Re: [dm-crypt] How to increase key size of existing volume

[Erik Logtenberg <erik@logtenberg.eu>]

Hi Arno,

Thanks for your explanation. It is good to know that the 128 bit
symmetric encryption key is still considered okay to some extent.

I did try the keylength site, and if I want my volume to be secure until
roughly a decade after my projected demise, say 2100, then the adviced
symmetric key size is already 135, 147 or 256 depending on the used
method. So it'd still be somewhat better to increase the current 128 a bit.

> (you do have backup, right?).

Actually I am talking about my backup volume. And as such, it is quite a
bit of data, that I don't have a (second) backup of.
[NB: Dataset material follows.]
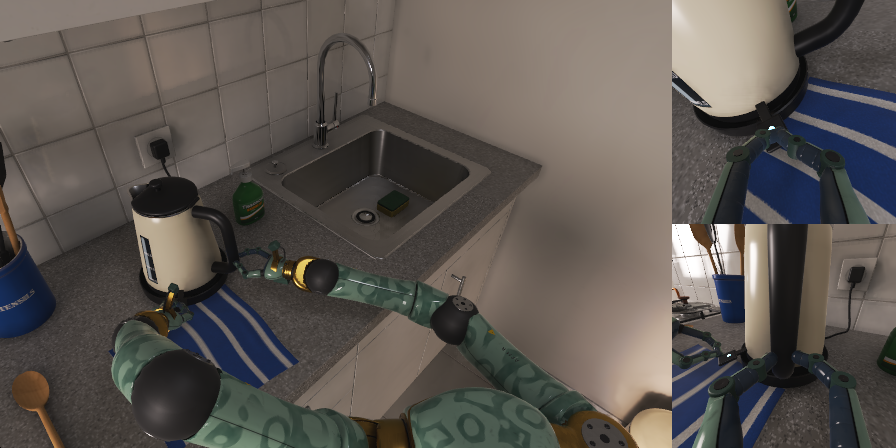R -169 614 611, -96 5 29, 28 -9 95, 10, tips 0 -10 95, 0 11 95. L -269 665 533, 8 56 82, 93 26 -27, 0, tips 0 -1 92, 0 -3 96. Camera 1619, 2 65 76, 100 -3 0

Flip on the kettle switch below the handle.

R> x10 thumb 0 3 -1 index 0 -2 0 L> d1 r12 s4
Neither do I have
enough storage available to make an additional backup, nor the required
amount of time, since a full copy/restore of such a volume would take weeks.

In fact, there seems to be a second use case for re-encrypting an
existing volume. I read some articles explaining the possibility to use
the luksDump command in conjunction with the --dump-master-key option on
a mounted luks volume, to reset the password even if the current
password is no longer known.
Additionally, also the luksHeaderBackup command is available to extract
the master key.

So there are at least two methods of extracting a master key. Now if I
would suspect that a machine, that has a luks volume mounted, was
compromised to the extent that someone had temporaryly gained root
access, I would not only have to reset (all) passwords after fixing the
security hole, but also I would have to create a new master key to be sure.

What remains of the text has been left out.